Tout en étant français dans sa langue d'écriture, Semprun a cependant
pu et su conserver son identité d'Espagnol. "Pour préserver
mon identité d'étranger, dit-il, pour faire de celle-ci une vertu
intérieure, secrète, fondatrice et confondante, je vais me fondre
dans l'anonymat d'une prononciation correcte". Voici des paroles
essentielles pour décrire la francophonie comme liberté et comme
lieu de rencontre. Aussi, nombreux sont ceux qui tout en conservant
leur origine grecque ou russe comme Alexakis et Makhine, choisissent
d'écrire en français.
Ce phénomène
ne se limite pas à la France. En Suisse, Agotta Christof, d'origine
hongroise, appartient à la littérature suisse, à la Francophonie.
Le cas du Québec est encore plus frappant. Du Brésilien Sergio Kokis
à la Chinoise Yin Chen en passant par la Libanaise Abla Farhoud,
la littérature québécoise s'enrichit chaque année de l'apport de
cette francophonie sans frontières. Si celle-ci se manifeste à l'intérieur
d'États qui font officiellement partie de la Francophonie, en débordant
leurs frontières, elle existe et se déploie aussi à l'intérieur
d'États qui, pour une raison ou une autre, ne sont pas inclus dans
la Francophonie officielle. C'est, par exemple, le cas d'Israël
où une tranche importante de la population est francophone et c'est
aussi le cas de l'Algérie, pays où, aussi bien dans les médias que
dans la rue, la francophonie persiste même si le gouvernement ne
la reconnaît pas. Heureusement que, sans tenir compte des frontières
de leurs pays, nombre de francophones affirment, par l'usage qu'ils
font du français, la vitalité de la francophonie sans frontières.

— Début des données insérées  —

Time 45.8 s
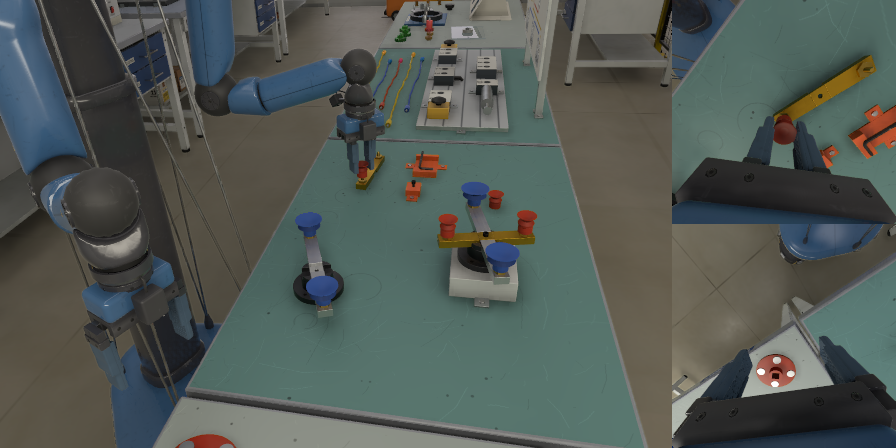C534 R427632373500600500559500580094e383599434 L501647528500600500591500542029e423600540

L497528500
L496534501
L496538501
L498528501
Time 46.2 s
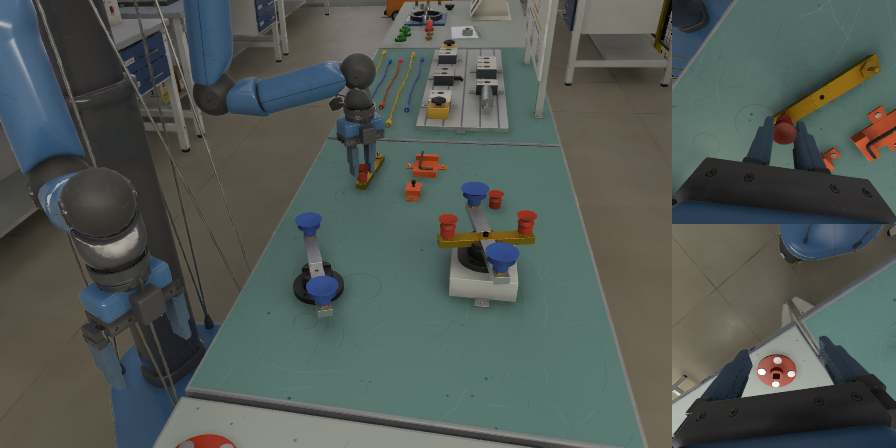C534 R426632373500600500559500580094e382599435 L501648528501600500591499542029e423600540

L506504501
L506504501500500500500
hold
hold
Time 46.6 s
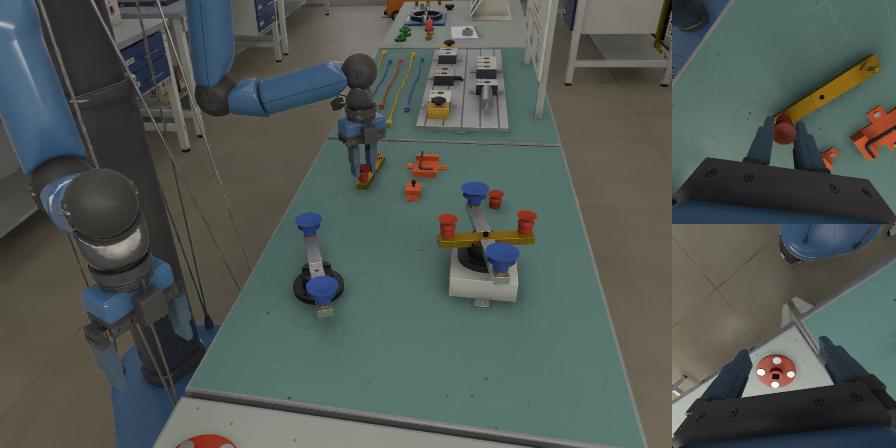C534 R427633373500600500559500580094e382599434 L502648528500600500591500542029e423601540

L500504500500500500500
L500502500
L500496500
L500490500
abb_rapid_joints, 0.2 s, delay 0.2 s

On s'aperçoit clairement que l'attachement à la langue et à la culture
françaises ne contredit aucunement le souci de conserver une identité
d'origine. En fait, les identités multiples ne font qu'enrichir
la francophonie. De plus, elles mettent en évidence que celle- ci,
loin d'enfermer dans un particularisme, ouvre les portes de l'universalisme.
Celui-ci permet un rapport avec d'autres cultures, reconnaît les
particularismes et les différences et, loin de servir comme instrument
de combat contre d'autres langues et d'autres cultures, établit
avec elles un pont d'échange et de dialogue qui, à la longue, peut
devenir une sauvegarde contre toute hégémonie.